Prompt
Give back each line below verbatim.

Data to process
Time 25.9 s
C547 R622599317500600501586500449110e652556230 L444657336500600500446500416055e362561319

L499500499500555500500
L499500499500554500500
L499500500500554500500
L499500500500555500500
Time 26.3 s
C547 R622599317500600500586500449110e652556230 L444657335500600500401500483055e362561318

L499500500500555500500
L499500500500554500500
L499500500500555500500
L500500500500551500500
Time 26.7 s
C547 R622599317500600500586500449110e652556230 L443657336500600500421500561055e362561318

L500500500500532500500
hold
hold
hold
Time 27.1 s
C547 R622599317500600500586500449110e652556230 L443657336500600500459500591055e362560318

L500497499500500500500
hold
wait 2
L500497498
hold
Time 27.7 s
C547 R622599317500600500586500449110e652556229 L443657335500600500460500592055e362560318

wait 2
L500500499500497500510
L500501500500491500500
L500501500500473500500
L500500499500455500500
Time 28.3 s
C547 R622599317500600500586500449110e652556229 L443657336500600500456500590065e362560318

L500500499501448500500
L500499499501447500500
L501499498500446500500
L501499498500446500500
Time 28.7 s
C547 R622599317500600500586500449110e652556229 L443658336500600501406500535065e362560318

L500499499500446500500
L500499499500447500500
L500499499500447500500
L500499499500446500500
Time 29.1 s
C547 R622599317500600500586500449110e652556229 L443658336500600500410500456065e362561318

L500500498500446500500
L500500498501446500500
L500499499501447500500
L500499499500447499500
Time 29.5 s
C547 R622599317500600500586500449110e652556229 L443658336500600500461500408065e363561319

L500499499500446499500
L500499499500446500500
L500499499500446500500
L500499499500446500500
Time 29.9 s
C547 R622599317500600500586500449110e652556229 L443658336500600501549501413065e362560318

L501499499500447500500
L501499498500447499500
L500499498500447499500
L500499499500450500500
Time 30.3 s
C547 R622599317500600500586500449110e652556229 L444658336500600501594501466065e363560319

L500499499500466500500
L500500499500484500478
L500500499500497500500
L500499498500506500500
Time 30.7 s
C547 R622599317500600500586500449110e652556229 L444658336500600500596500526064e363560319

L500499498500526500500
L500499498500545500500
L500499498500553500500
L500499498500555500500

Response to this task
Time 25.9 s
C547 R622599317500600501586500449110e652556230 L444657336500600500446500416055e362561319

L499500499500555500500
L499500499500554500500
L499500500500554500500
L499500500500555500500
Time 26.3 s
C547 R622599317500600500586500449110e652556230 L444657335500600500401500483055e362561318

L499500500500555500500
L499500500500554500500
L499500500500555500500
L500500500500551500500
Time 26.7 s
C547 R622599317500600500586500449110e652556230 L443657336500600500421500561055e362561318

L500500500500532500500
hold
hold
hold
Time 27.1 s
C547 R622599317500600500586500449110e652556230 L443657336500600500459500591055e362560318

L500497499500500500500
hold
wait 2
L500497498
hold
Time 27.7 s
C547 R622599317500600500586500449110e652556229 L443657335500600500460500592055e362560318

wait 2
L500500499500497500510
L500501500500491500500
L500501500500473500500
L500500499500455500500
Time 28.3 s
C547 R622599317500600500586500449110e652556229 L443657336500600500456500590065e362560318

L500500499501448500500
L500499499501447500500
L501499498500446500500
L501499498500446500500
Time 28.7 s
C547 R622599317500600500586500449110e652556229 L443658336500600501406500535065e362560318

L500499499500446500500
L500499499500447500500
L500499499500447500500
L500499499500446500500
Time 29.1 s
C547 R622599317500600500586500449110e652556229 L443658336500600500410500456065e362561318

L500500498500446500500
L500500498501446500500
L500499499501447500500
L500499499500447499500
Time 29.5 s
C547 R622599317500600500586500449110e652556229 L443658336500600500461500408065e363561319

L500499499500446499500
L500499499500446500500
L500499499500446500500
L500499499500446500500
Time 29.9 s
C547 R622599317500600500586500449110e652556229 L443658336500600501549501413065e362560318

L501499499500447500500
L501499498500447499500
L500499498500447499500
L500499499500450500500
Time 30.3 s
C547 R622599317500600500586500449110e652556229 L444658336500600501594501466065e363560319

L500499499500466500500
L500500499500484500478
L500500499500497500500
L500499498500506500500
Time 30.7 s
C547 R622599317500600500586500449110e652556229 L444658336500600500596500526064e363560319

L500499498500526500500
L500499498500545500500
L500499498500553500500
L500499498500555500500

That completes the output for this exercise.